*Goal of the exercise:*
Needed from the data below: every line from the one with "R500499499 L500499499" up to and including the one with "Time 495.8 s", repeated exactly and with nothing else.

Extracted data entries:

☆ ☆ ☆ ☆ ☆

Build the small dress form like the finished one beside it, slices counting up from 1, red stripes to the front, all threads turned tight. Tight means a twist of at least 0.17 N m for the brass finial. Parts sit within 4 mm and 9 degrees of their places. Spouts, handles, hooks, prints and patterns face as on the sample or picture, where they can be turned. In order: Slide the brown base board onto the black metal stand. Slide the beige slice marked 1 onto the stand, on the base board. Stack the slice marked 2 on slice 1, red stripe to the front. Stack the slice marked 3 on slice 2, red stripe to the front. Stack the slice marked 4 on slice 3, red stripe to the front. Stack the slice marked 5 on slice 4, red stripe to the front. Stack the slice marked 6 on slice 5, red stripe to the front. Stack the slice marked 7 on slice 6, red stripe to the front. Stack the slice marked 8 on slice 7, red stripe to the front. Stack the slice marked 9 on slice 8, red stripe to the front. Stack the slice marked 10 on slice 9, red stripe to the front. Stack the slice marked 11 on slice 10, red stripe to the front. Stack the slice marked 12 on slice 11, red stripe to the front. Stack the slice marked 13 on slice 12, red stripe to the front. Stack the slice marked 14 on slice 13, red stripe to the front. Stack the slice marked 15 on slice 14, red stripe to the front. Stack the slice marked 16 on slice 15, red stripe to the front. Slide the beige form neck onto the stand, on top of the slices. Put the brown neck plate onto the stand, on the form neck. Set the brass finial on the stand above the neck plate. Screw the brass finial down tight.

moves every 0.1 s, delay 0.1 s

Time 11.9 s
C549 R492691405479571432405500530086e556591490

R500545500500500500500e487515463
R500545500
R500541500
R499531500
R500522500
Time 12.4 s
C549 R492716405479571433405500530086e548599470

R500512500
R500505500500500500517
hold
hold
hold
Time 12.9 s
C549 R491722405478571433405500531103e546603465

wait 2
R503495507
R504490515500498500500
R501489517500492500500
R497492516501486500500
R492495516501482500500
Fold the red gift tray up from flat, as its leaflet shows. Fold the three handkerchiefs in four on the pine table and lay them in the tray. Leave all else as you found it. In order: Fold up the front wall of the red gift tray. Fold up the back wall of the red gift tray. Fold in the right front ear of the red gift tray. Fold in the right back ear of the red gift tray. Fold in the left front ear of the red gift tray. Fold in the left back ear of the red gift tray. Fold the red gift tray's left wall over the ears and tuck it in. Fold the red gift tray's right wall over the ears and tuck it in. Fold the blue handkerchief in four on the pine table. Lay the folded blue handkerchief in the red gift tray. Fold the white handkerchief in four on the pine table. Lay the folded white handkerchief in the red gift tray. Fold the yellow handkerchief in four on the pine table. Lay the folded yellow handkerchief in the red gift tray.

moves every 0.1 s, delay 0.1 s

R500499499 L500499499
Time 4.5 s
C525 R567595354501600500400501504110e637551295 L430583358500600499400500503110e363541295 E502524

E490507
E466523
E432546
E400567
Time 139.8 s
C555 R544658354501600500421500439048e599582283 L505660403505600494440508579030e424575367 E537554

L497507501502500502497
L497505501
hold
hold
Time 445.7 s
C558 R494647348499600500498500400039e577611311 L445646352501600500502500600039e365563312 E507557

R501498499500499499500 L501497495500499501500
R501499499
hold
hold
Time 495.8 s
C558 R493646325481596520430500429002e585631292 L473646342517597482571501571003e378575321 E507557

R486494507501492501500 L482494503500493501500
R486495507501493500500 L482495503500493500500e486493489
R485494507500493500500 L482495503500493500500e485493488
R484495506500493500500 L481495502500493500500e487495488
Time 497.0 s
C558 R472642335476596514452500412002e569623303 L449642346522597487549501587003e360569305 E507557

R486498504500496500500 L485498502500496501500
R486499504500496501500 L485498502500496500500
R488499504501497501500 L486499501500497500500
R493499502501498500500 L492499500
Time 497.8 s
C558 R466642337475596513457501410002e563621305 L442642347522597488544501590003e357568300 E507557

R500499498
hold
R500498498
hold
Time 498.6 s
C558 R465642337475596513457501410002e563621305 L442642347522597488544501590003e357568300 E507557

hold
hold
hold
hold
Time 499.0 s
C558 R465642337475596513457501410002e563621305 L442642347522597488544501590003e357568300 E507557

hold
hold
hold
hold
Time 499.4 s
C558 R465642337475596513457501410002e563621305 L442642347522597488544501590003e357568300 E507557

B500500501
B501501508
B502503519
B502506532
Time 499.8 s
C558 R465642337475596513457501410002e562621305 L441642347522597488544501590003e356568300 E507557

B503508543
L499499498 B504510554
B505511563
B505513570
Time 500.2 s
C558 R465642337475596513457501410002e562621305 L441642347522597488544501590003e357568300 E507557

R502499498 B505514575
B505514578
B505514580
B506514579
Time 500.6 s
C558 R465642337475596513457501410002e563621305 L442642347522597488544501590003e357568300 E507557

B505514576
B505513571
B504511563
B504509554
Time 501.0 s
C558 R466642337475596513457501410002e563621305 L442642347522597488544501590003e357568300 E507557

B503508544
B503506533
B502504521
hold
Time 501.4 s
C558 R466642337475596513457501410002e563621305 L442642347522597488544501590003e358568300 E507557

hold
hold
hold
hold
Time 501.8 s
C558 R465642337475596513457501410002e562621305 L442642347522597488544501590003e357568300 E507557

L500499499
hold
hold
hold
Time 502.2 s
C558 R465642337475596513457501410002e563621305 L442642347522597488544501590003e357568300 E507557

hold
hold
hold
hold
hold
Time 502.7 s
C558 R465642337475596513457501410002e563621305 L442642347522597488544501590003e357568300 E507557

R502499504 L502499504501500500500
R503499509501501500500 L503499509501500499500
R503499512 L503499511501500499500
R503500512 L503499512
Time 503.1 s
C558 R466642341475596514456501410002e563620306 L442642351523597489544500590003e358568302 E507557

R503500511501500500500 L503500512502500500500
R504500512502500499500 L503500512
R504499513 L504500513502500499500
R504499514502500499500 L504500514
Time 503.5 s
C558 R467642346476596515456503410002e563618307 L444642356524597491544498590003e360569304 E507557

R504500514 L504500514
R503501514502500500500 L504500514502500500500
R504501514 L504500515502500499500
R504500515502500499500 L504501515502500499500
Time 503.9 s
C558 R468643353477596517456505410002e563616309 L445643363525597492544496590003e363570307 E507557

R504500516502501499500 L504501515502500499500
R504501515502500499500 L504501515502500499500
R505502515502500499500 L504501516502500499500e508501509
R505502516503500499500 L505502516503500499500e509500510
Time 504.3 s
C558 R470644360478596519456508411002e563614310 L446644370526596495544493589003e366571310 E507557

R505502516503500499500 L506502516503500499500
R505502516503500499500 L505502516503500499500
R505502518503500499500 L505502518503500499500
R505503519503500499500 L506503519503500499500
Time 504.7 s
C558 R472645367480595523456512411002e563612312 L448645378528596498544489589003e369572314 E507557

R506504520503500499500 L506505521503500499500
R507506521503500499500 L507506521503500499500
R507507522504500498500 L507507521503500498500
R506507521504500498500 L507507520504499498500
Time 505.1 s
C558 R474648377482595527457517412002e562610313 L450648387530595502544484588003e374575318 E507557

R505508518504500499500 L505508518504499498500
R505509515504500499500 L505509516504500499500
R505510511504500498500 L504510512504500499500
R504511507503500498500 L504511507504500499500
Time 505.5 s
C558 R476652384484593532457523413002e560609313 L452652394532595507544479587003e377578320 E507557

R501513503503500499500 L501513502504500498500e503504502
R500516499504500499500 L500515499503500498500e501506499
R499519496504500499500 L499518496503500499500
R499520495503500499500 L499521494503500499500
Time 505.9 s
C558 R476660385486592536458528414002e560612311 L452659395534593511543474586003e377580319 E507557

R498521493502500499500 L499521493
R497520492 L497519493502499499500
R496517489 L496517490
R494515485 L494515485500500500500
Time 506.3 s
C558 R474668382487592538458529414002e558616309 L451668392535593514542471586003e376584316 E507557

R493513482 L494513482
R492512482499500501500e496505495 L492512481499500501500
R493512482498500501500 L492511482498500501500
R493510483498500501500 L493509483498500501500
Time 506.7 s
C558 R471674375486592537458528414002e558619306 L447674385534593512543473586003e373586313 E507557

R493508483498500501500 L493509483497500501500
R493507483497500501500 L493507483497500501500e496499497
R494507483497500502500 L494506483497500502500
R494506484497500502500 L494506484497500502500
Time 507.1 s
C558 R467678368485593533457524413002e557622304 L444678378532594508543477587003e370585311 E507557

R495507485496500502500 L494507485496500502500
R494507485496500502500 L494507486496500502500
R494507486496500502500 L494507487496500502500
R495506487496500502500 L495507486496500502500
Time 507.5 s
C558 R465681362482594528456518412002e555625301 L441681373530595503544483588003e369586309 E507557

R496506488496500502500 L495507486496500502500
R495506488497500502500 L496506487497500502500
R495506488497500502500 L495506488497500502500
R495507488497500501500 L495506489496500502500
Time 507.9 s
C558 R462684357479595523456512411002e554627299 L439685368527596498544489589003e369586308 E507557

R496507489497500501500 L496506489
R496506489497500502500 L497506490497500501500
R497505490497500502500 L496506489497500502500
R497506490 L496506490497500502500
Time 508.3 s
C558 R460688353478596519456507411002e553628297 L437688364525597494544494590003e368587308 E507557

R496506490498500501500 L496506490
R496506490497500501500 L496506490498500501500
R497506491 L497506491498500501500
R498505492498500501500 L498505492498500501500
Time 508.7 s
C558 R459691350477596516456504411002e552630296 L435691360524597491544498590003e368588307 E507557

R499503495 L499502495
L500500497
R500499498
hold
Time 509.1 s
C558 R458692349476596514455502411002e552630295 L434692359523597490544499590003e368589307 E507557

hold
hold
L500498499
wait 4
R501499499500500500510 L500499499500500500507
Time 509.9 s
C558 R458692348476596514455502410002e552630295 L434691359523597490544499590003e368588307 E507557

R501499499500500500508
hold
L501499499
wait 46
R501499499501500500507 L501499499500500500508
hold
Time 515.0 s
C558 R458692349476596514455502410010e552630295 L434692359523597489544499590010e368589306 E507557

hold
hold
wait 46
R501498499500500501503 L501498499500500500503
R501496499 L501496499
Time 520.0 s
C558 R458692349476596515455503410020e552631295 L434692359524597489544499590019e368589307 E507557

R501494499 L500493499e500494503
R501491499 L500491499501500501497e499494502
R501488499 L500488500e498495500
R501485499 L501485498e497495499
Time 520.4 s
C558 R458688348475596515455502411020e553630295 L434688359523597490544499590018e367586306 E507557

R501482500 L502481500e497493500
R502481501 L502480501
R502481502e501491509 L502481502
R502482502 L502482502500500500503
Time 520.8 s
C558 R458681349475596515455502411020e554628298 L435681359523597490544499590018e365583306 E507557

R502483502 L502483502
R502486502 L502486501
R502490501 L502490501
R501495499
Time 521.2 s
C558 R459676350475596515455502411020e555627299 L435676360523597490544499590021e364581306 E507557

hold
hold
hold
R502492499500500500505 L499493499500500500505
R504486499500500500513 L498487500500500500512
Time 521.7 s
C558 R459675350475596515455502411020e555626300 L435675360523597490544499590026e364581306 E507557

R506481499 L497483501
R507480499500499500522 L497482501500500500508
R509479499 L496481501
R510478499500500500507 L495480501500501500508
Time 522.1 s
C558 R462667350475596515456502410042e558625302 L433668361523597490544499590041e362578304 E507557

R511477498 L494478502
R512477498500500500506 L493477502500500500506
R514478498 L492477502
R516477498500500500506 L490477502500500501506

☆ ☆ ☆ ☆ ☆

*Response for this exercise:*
R500499499 L500499499
Time 4.5 s
C525 R567595354501600500400501504110e637551295 L430583358500600499400500503110e363541295 E502524

E490507
E466523
E432546
E400567
Time 139.8 s
C555 R544658354501600500421500439048e599582283 L505660403505600494440508579030e424575367 E537554

L497507501502500502497
L497505501
hold
hold
Time 445.7 s
C558 R494647348499600500498500400039e577611311 L445646352501600500502500600039e365563312 E507557

R501498499500499499500 L501497495500499501500
R501499499
hold
hold
Time 495.8 s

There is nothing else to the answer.